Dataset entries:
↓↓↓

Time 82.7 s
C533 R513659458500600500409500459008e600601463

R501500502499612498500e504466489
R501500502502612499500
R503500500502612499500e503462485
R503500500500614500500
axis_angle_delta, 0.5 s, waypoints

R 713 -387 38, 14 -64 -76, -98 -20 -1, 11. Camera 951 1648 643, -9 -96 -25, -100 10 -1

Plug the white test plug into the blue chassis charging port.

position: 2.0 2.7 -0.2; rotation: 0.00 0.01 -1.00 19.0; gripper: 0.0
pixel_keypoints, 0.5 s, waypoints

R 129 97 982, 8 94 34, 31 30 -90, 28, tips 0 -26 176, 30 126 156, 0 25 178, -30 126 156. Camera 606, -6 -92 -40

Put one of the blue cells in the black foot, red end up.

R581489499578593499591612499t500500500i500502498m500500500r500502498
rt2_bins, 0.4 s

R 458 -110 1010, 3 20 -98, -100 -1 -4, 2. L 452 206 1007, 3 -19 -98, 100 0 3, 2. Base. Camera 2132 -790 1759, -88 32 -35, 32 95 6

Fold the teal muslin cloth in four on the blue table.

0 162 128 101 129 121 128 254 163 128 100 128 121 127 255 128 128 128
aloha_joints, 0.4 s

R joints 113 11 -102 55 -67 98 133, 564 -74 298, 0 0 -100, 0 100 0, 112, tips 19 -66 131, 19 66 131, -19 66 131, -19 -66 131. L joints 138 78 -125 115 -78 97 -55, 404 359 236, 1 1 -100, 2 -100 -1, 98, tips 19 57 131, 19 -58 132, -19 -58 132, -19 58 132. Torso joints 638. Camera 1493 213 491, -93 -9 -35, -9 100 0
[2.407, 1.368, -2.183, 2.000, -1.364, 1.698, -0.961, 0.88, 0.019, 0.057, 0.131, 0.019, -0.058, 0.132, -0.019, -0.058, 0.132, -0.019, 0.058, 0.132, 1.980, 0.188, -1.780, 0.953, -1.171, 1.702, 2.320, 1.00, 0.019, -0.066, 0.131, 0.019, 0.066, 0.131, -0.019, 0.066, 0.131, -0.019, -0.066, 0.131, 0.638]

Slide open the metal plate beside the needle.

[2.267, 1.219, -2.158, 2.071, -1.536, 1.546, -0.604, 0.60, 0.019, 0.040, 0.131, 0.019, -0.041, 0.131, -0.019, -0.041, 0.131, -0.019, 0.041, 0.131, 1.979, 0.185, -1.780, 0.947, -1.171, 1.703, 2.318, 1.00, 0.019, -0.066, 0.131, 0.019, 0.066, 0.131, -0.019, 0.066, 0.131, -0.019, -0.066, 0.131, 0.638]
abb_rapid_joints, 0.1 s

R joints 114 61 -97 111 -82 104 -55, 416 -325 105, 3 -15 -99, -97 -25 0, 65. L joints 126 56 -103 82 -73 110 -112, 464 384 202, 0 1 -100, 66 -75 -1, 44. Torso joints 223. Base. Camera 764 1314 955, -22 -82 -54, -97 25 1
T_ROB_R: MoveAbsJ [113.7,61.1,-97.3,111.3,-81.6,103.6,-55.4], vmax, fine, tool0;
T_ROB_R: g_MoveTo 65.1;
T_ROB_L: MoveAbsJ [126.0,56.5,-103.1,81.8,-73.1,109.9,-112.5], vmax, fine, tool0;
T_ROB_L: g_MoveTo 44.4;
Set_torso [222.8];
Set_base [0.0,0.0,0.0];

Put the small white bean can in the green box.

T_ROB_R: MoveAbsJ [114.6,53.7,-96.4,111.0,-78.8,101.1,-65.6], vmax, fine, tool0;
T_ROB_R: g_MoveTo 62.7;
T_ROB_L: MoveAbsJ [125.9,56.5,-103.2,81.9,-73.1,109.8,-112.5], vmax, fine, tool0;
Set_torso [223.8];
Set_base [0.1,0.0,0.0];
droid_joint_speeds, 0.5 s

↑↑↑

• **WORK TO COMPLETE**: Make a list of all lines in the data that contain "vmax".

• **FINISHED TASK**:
T_ROB_R: MoveAbsJ [113.7,61.1,-97.3,111.3,-81.6,103.6,-55.4], vmax, fine, tool0;
T_ROB_L: MoveAbsJ [126.0,56.5,-103.1,81.8,-73.1,109.9,-112.5], vmax, fine, tool0;
T_ROB_R: MoveAbsJ [114.6,53.7,-96.4,111.0,-78.8,101.1,-65.6], vmax, fine, tool0;
T_ROB_L: MoveAbsJ [125.9,56.5,-103.2,81.9,-73.1,109.8,-112.5], vmax, fine, tool0;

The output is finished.